Su último libro El país más allá de la niebla es todo un tratado de reconciliación con la vida, sin olvidar a la muerte, después de inventariar las cosas de la memoria, las cosas que están más allá del alma. Al llegar a ese punto de la entrevista, una plática informal entre viejos amigos, se anima un poco más –había estado muy enferma– para hablar de esa obra. “‘Es un poema que en su epígrafe lleva todo el secreto. Es el poema del alma vasca, del alma vascuence que se encuentra de pronto conciliada con todo lo que amó y todo lo que fue, los vivos y los muertos, en una casa que es… la casa del poeta, la casa de todos los suyos. Ahí lo dice en el epígrafe José María Barandiarán. Es una reconciliación total con la vida y la muerte. Es donde yo me vacié, terminé todo lo que tenía que decir’. La interrumpo para preguntarle cómo llegó hasta aquí. ‘La madurez –acentúa–; le di vueltas a todo y llegué de pronto a eso. Todas mis dudas, mis angustias, quedaron ahí; mis vivos, mis muertos, todo está allí. Por eso digo que ya no tengo nada que escribir después de este poema’”.
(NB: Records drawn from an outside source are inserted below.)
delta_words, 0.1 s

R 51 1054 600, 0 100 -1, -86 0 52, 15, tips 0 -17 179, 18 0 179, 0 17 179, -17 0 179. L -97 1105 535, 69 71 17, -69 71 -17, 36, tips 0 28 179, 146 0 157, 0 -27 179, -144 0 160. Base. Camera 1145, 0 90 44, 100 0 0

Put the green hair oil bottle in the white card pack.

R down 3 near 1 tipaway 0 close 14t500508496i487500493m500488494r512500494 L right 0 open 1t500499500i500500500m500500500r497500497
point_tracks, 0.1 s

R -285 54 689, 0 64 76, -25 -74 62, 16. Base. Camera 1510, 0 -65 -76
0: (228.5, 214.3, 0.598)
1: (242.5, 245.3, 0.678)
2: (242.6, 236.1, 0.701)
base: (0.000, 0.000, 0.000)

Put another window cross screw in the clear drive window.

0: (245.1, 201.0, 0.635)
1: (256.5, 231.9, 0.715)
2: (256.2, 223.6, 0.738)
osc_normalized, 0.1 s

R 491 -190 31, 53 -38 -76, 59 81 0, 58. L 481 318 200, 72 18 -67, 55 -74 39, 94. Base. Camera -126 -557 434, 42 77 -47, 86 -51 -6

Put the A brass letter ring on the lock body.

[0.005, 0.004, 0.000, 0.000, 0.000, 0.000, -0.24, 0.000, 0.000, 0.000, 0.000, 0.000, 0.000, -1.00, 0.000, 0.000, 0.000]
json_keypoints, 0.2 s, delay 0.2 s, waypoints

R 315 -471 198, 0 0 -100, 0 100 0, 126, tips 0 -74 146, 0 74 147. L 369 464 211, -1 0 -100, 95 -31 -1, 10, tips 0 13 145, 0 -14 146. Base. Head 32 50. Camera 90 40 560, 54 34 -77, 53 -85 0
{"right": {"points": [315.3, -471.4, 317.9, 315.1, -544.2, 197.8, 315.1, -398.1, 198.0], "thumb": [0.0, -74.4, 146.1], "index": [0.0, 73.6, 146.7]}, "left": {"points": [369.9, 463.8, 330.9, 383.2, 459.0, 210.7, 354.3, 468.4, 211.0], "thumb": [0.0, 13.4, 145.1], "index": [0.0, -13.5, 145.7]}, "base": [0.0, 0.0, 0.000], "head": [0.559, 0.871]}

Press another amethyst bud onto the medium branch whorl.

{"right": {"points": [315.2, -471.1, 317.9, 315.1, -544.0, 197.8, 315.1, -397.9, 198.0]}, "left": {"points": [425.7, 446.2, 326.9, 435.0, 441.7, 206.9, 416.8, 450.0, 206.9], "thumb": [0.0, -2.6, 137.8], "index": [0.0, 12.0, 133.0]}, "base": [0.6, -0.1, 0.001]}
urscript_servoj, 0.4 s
En la segunda parte de Margarita Michelena: poeta y periodista, la autora recorre el trabajo poético y cita que, de acuerdo con la especialista en literatura María del Rocío González, en la poesía inicial de Michelena “se manifiestan estas diversas sensaciones de amor, desamor, la vacuidad del ser, la nostalgia por lo vivido, la visión desencantada de la realidad, el tedio y el hastío”. Dicha investigadora afirmó que Michelena es una mujer de letras a la que “su vigilancia, nunca en reposo, le permite advertir los prodigios del mundo, la hacen nombrarlos, dándoles nueva carga sustancial y perdurable como el acto poético que los conjura”.

González asegura que “la lírica de Michelena logra hacer inteligible al lector la condición humana y su entorno social con un lenguaje diáfano y sencillo”. Pero nadie mejor que la misma Margarita para expresar su sentir y las razones de su inspiración: “La belleza de la poesía es la piel de mi pensamiento y de mi amor”.
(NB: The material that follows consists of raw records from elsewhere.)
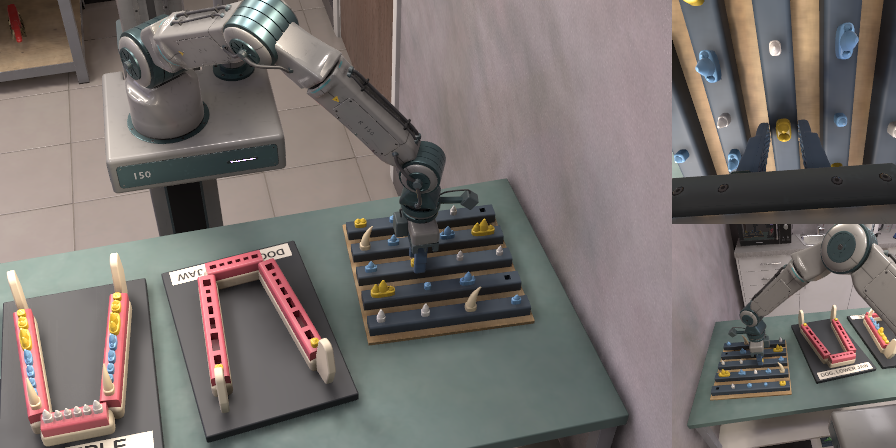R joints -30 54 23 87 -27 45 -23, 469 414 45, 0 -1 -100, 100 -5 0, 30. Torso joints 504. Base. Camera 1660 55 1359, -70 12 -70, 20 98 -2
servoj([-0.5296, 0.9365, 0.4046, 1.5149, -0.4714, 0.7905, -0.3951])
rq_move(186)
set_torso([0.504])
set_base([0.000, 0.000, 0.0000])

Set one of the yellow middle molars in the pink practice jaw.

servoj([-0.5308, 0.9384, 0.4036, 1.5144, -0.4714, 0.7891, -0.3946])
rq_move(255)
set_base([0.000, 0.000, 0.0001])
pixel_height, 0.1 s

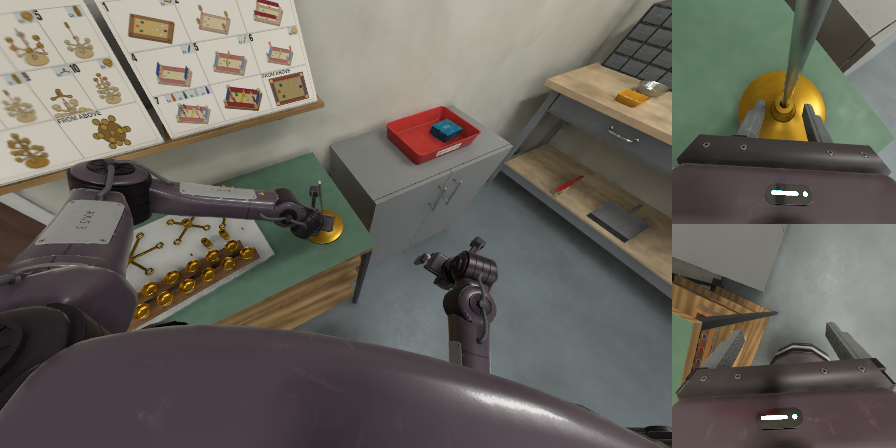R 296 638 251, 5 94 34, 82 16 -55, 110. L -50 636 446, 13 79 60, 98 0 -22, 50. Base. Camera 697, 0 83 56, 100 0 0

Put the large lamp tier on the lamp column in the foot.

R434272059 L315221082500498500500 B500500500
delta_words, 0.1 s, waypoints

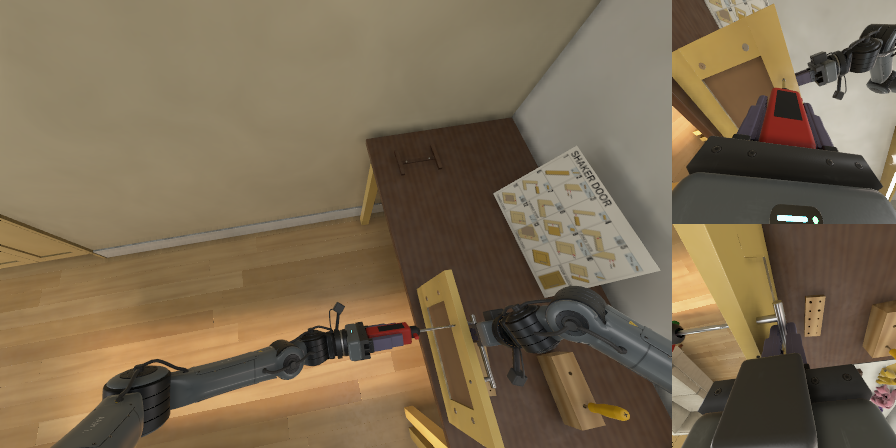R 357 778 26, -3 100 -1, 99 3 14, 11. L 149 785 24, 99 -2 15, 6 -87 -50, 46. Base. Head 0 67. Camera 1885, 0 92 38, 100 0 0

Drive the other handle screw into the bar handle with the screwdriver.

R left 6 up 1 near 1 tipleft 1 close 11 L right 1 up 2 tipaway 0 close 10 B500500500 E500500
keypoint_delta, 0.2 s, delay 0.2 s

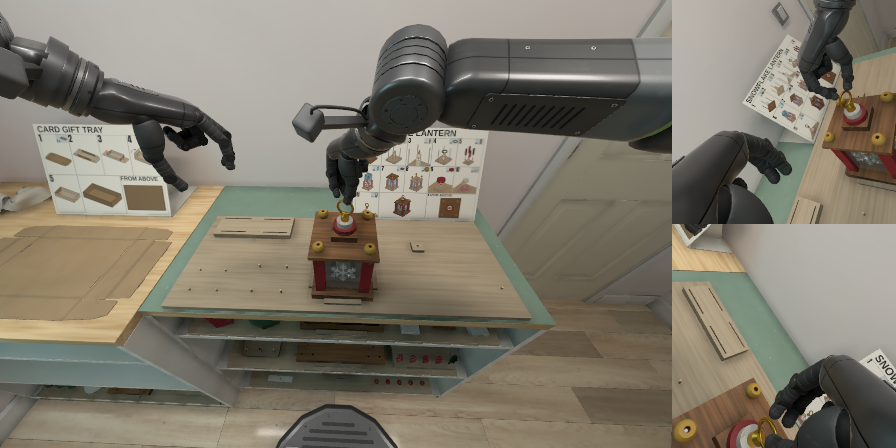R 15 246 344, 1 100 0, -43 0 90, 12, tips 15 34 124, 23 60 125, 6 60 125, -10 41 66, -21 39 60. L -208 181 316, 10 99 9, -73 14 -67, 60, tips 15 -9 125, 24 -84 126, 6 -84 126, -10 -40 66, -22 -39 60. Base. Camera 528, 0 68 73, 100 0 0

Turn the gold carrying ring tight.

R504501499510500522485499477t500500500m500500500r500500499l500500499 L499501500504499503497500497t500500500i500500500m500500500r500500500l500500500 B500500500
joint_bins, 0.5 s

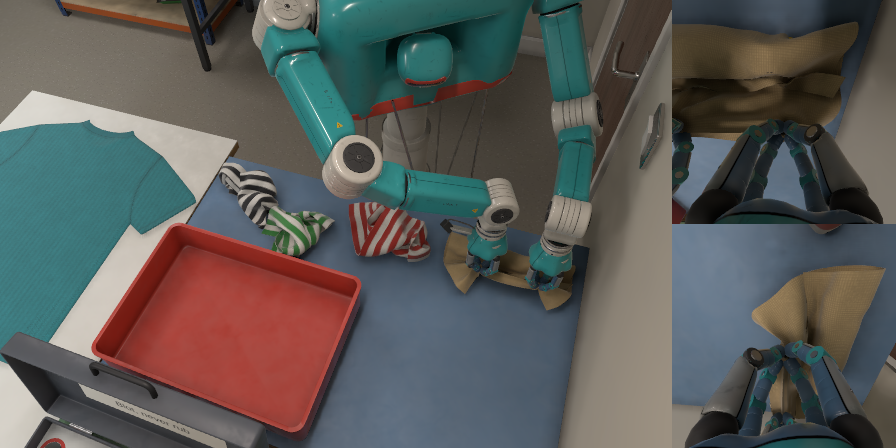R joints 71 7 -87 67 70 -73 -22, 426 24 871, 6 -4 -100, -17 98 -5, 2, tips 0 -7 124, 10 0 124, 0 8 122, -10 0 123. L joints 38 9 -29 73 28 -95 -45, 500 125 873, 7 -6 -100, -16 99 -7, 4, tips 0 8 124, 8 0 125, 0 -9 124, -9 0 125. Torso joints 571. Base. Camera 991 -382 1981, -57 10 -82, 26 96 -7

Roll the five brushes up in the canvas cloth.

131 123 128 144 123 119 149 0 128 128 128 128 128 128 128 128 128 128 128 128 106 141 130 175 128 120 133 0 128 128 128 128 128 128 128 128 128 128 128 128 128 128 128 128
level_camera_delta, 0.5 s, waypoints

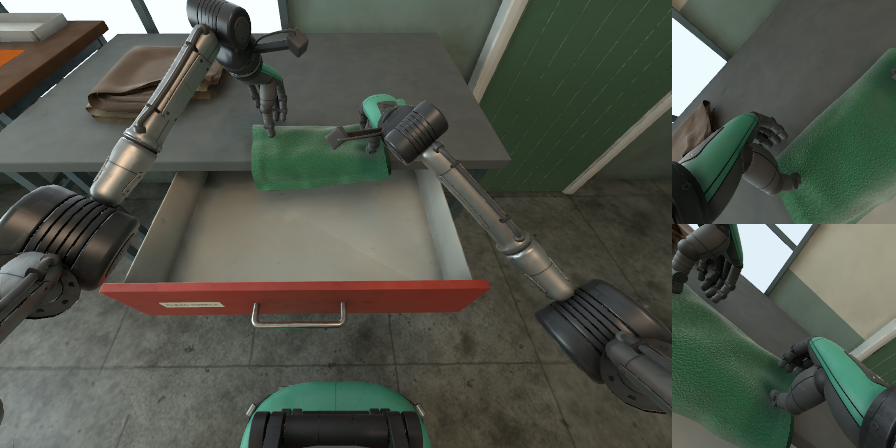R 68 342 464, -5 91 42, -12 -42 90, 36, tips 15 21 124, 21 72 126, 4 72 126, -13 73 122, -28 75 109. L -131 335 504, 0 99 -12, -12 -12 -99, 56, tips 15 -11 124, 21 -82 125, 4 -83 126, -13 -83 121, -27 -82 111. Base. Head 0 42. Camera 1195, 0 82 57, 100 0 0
Andrea Cataño Michelena indicó que todos los poemas escritos por su madre fueron congregados en la antología Reunión de imágenes, y si bien la obra cubre solamente 100 páginas, la poeta escribió lo esencial. Leerla en este siglo XXI permite confirmar que en su obra se mantiene la intensidad, la búsqueda de perfección formal y armonía; “el tiempo ha decantado su obra haciendo resaltar sus momentos esenciales”.

Otro testimonio interesante que el libro recupera es la declaración del crítico y ensayista Dionicio Morales. Cuando entrevistó a Margarita Michelena le compartió una anécdota personal, que representó un buen broche de oro para cerrar el segundo capítulo dedicado a la poesía de Michelena.
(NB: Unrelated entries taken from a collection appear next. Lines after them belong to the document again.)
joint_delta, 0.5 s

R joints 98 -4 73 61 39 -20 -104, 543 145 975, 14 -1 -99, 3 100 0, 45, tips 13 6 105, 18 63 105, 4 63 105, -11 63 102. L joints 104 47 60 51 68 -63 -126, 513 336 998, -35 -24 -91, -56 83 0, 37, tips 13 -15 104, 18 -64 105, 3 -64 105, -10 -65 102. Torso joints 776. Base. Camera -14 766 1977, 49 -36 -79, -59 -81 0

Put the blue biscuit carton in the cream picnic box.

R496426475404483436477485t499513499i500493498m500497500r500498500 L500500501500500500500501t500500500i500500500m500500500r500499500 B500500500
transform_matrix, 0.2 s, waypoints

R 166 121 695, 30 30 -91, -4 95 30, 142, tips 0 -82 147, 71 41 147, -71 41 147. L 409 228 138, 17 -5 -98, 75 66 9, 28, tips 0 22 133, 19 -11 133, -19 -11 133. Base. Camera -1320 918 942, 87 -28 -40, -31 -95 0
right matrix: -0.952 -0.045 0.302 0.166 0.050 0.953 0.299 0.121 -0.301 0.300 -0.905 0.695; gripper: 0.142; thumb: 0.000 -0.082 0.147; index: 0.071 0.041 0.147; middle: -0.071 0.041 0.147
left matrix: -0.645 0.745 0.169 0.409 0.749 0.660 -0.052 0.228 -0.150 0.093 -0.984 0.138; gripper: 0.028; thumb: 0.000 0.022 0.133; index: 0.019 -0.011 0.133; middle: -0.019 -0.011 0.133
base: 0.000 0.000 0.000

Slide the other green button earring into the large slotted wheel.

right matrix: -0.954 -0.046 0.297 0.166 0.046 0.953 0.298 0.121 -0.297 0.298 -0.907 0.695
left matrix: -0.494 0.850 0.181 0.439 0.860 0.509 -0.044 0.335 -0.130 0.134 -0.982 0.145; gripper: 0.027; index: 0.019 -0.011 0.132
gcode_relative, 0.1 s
Para terminar, le cuento una anécdota mía con una comunicadora cultural: “‘¿Quién crees, Dionicio, que sea la mejor poeta de México?’. ‘¿Viva o muerta?’ Le respondo. ‘Viva’, dice ella. Sin titubear digo que Margarita Michelena. La comunicadora cultural menciona otro nombre. Y le digo que no estoy de acuerdo. Ella defiende su argumento diciendo que Margarita tiene 30 años de no escribir poesía. Yo le contesto: ‘Bueno, Cervantes tiene 400 años que ya no escribe’. Margarita Michelena se ríe y me contesta que ya lo había leído en un periódico. Le gustó muchísimo mi respuesta”.

Fue así como Margarita Michelena dejó su huella poética por siempre en la literatura nacional, pero Hernández Carballido señala que no fue el único escenario donde estuvo presente la escritora hidalguense: el periodismo también fue su espacio libre de expresión.